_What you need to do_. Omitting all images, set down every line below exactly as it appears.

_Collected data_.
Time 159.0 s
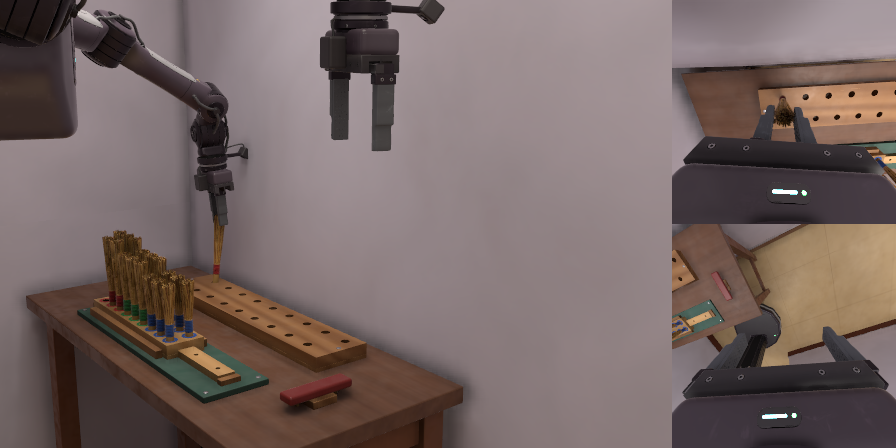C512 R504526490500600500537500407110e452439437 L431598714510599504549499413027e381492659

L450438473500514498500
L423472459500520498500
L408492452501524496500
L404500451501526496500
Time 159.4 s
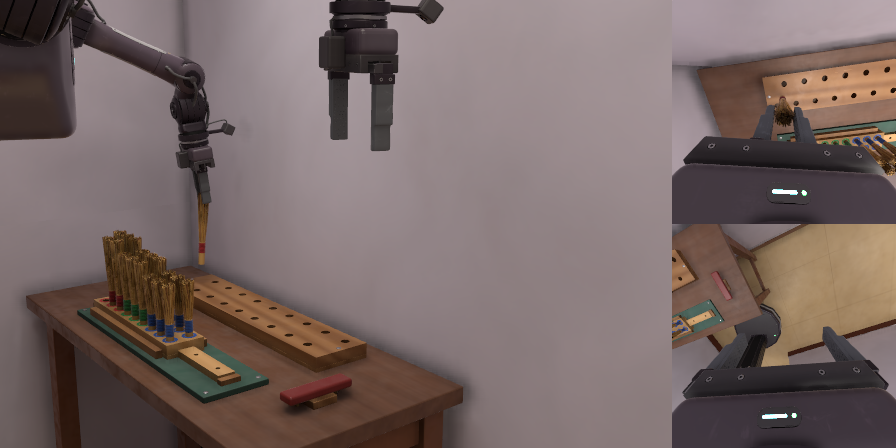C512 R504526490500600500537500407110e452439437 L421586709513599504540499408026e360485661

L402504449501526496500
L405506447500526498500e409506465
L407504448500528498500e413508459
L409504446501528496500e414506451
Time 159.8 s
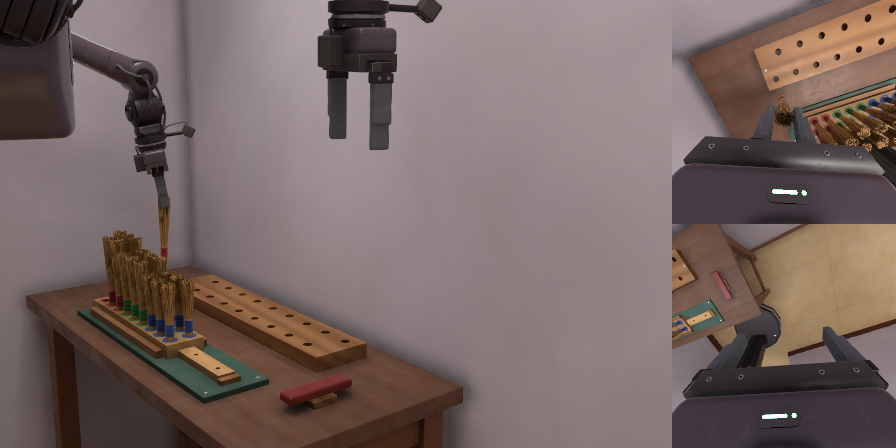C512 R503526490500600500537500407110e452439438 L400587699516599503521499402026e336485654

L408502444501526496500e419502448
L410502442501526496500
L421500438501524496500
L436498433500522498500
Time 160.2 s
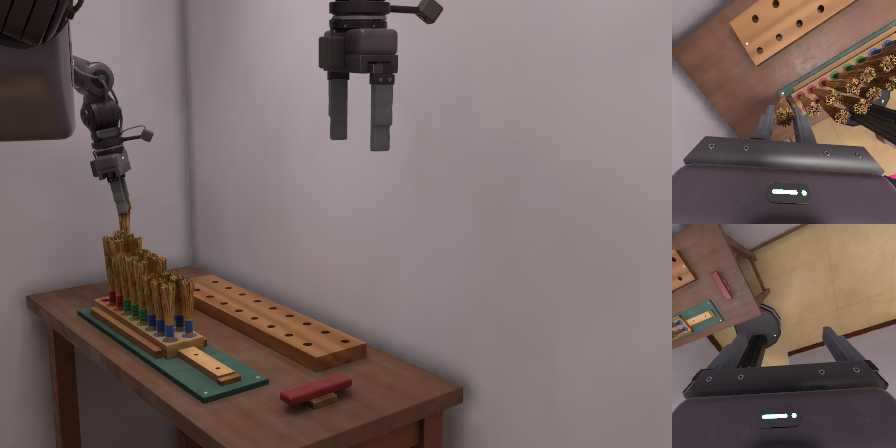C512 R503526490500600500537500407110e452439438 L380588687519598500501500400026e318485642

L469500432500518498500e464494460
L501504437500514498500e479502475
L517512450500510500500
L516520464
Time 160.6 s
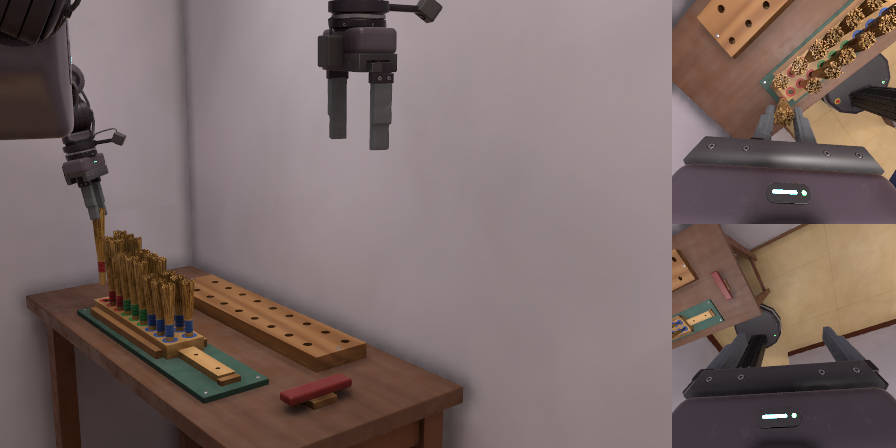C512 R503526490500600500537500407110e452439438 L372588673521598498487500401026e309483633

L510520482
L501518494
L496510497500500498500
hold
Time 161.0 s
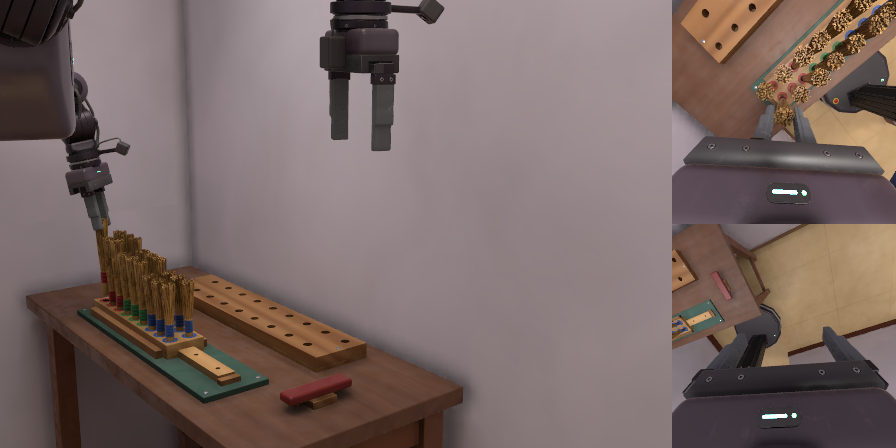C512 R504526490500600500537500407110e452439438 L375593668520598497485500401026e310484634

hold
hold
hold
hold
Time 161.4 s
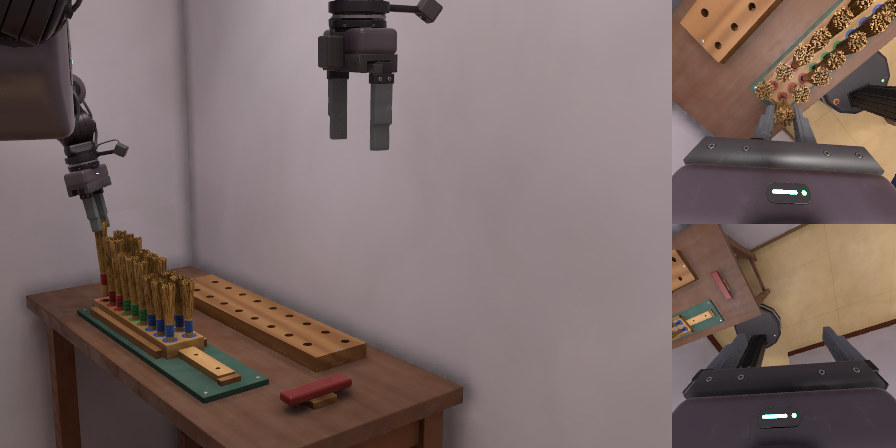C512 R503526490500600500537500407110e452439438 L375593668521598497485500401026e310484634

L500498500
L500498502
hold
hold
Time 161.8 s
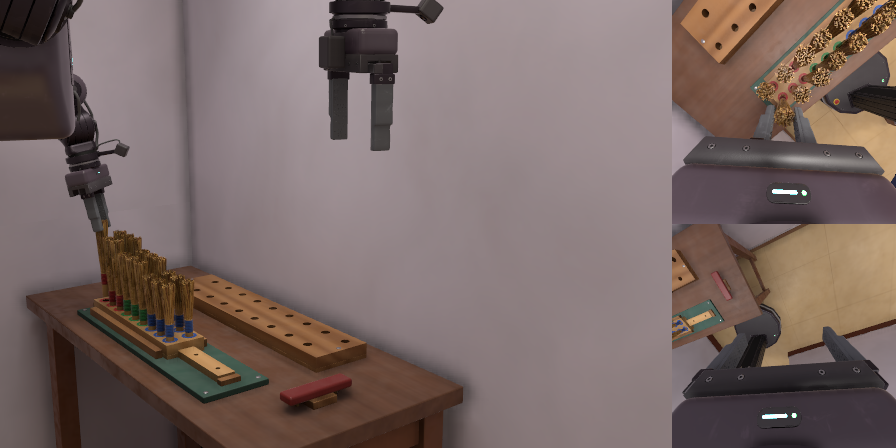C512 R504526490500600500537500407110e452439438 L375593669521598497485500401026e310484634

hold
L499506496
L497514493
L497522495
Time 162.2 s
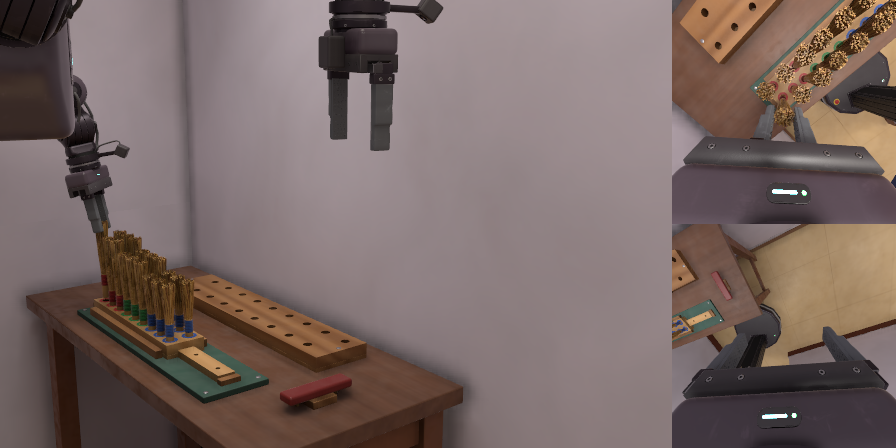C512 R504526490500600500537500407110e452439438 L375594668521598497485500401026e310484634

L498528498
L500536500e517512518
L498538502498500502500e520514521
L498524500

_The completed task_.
Time 159.0 s
C512 R504526490500600500537500407110e452439437 L431598714510599504549499413027e381492659

L450438473500514498500
L423472459500520498500
L408492452501524496500
L404500451501526496500
Time 159.4 s
C512 R504526490500600500537500407110e452439437 L421586709513599504540499408026e360485661

L402504449501526496500
L405506447500526498500e409506465
L407504448500528498500e413508459
L409504446501528496500e414506451
Time 159.8 s
C512 R503526490500600500537500407110e452439438 L400587699516599503521499402026e336485654

L408502444501526496500e419502448
L410502442501526496500
L421500438501524496500
L436498433500522498500
Time 160.2 s
C512 R503526490500600500537500407110e452439438 L380588687519598500501500400026e318485642

L469500432500518498500e464494460
L501504437500514498500e479502475
L517512450500510500500
L516520464
Time 160.6 s
C512 R503526490500600500537500407110e452439438 L372588673521598498487500401026e309483633

L510520482
L501518494
L496510497500500498500
hold
Time 161.0 s
C512 R504526490500600500537500407110e452439438 L375593668520598497485500401026e310484634

hold
hold
hold
hold
Time 161.4 s
C512 R503526490500600500537500407110e452439438 L375593668521598497485500401026e310484634

L500498500
L500498502
hold
hold
Time 161.8 s
C512 R504526490500600500537500407110e452439438 L375593669521598497485500401026e310484634

hold
L499506496
L497514493
L497522495
Time 162.2 s
C512 R504526490500600500537500407110e452439438 L375594668521598497485500401026e310484634

L498528498
L500536500e517512518
L498538502498500502500e520514521
L498524500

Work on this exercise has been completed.